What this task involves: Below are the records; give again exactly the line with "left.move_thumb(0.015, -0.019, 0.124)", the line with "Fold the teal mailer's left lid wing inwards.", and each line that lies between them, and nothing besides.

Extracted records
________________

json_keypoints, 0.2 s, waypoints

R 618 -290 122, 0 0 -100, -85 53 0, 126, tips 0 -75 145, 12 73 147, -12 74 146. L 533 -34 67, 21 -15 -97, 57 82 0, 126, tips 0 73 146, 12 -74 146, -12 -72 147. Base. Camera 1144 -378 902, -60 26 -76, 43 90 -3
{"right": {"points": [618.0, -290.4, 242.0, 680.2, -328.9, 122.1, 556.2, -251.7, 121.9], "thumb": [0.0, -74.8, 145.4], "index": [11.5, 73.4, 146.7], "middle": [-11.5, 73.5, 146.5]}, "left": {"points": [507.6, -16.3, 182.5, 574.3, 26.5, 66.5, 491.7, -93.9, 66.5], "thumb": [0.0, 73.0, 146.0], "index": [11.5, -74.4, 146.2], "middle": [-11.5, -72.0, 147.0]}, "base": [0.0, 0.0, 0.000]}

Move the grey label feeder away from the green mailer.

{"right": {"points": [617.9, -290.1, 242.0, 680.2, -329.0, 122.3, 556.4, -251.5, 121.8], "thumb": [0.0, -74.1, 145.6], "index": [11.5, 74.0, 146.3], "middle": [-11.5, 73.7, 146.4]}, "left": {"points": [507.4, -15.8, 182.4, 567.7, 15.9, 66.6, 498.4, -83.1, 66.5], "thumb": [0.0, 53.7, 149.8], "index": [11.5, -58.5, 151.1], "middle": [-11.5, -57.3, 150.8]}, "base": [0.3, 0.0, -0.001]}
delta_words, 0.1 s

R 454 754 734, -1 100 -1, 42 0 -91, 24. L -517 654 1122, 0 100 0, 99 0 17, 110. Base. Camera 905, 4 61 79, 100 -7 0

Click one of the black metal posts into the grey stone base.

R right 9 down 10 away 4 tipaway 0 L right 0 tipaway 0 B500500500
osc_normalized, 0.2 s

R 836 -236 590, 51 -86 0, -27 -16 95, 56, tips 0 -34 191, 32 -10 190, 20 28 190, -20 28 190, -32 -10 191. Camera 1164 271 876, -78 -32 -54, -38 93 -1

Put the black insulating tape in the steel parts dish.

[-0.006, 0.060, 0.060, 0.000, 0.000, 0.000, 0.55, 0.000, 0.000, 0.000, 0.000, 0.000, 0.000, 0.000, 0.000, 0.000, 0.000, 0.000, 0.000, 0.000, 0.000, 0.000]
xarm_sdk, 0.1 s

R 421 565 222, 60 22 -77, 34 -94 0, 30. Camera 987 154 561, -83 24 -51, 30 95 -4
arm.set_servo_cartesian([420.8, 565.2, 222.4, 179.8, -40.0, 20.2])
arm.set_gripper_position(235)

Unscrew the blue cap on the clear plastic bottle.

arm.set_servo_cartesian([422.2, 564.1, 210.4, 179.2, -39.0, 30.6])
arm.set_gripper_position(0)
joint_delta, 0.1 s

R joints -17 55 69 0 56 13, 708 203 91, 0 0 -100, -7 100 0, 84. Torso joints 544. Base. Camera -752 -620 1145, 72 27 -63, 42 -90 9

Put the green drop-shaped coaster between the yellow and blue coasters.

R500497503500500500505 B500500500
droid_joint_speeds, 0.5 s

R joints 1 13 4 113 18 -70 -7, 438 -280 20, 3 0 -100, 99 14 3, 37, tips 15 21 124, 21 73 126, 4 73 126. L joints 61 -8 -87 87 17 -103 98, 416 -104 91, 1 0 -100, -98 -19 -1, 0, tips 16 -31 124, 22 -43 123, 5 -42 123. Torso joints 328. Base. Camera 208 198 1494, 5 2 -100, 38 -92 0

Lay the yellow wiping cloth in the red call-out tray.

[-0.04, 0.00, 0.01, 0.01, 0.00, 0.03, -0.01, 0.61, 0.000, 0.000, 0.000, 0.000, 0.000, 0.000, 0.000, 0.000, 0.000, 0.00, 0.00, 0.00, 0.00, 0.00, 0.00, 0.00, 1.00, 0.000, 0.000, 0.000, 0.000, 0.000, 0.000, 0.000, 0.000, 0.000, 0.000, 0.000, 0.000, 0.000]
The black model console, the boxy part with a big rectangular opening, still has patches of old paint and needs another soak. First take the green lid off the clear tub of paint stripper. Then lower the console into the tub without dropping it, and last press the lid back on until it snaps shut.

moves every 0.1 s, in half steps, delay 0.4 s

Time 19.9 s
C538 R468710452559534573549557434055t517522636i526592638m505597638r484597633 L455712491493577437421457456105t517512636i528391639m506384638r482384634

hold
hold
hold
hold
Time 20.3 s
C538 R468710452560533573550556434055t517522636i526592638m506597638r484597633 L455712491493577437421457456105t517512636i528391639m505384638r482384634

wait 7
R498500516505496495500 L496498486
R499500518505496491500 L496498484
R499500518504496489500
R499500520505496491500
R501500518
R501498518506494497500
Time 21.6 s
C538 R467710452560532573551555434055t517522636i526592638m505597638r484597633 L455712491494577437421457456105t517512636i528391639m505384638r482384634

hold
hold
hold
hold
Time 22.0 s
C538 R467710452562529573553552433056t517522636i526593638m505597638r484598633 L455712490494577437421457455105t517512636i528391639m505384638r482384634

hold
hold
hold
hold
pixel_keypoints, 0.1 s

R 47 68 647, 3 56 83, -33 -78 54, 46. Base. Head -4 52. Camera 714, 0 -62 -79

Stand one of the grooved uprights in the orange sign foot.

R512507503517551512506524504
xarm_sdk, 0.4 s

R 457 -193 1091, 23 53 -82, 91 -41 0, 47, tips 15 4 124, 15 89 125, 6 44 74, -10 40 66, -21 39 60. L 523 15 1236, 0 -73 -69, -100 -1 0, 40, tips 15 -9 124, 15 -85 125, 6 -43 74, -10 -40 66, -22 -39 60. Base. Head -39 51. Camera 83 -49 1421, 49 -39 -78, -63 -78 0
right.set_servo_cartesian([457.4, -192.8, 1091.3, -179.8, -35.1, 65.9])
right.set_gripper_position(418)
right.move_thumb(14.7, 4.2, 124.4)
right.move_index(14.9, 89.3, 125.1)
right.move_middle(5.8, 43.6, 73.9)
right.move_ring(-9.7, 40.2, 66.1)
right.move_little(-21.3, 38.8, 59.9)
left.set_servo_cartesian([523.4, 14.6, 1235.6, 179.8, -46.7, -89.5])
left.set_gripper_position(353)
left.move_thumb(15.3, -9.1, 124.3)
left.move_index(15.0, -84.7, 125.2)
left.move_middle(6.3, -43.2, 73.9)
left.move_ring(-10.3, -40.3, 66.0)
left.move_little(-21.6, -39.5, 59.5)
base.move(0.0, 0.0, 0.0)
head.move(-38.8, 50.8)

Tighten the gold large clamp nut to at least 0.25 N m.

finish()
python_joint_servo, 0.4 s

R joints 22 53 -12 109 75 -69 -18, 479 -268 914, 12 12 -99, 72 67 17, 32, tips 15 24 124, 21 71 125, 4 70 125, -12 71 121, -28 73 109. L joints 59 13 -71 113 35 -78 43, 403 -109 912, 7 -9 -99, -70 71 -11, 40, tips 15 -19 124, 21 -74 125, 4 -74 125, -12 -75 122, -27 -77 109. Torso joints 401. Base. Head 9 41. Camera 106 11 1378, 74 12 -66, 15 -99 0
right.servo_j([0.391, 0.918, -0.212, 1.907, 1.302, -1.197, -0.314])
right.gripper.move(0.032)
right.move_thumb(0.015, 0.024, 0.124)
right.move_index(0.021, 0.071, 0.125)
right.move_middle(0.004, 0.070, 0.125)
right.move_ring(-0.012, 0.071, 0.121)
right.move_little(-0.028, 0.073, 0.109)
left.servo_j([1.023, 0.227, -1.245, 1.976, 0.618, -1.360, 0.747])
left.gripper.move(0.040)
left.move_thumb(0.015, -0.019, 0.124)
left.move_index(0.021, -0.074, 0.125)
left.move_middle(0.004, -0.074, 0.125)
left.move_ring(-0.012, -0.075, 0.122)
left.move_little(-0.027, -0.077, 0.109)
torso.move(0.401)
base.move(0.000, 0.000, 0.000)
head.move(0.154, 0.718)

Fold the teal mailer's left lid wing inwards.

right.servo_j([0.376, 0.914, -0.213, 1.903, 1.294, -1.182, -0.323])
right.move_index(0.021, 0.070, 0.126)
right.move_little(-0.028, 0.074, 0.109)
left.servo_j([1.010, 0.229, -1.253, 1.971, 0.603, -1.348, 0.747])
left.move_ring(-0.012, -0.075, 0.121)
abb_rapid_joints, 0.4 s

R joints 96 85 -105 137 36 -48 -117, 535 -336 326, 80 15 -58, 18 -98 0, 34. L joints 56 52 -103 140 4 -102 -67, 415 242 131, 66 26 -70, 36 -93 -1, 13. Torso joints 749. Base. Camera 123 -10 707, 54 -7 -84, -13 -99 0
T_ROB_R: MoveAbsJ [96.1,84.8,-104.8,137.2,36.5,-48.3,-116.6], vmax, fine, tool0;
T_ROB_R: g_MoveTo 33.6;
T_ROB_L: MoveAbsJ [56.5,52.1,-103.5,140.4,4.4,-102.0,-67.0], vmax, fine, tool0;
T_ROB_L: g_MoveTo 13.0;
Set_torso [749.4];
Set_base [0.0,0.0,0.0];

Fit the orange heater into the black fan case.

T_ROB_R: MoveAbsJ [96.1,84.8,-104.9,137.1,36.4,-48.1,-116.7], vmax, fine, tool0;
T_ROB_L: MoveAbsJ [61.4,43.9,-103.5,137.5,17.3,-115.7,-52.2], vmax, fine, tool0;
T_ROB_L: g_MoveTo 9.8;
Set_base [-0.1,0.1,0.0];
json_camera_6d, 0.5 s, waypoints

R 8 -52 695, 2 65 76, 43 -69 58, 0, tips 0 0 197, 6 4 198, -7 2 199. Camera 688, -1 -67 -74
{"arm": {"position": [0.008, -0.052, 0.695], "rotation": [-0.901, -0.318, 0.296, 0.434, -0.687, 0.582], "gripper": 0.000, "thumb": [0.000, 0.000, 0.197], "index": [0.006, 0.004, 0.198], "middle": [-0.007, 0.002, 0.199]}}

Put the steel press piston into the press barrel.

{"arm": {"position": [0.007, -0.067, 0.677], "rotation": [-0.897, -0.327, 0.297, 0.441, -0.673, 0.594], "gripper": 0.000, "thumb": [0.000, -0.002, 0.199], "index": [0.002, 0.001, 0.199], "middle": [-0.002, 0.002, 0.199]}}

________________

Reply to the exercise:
left.move_thumb(0.015, -0.019, 0.124)
left.move_index(0.021, -0.074, 0.125)
left.move_middle(0.004, -0.074, 0.125)
left.move_ring(-0.012, -0.075, 0.122)
left.move_little(-0.027, -0.077, 0.109)
torso.move(0.401)
base.move(0.000, 0.000, 0.000)
head.move(0.154, 0.718)

Fold the teal mailer's left lid wing inwards.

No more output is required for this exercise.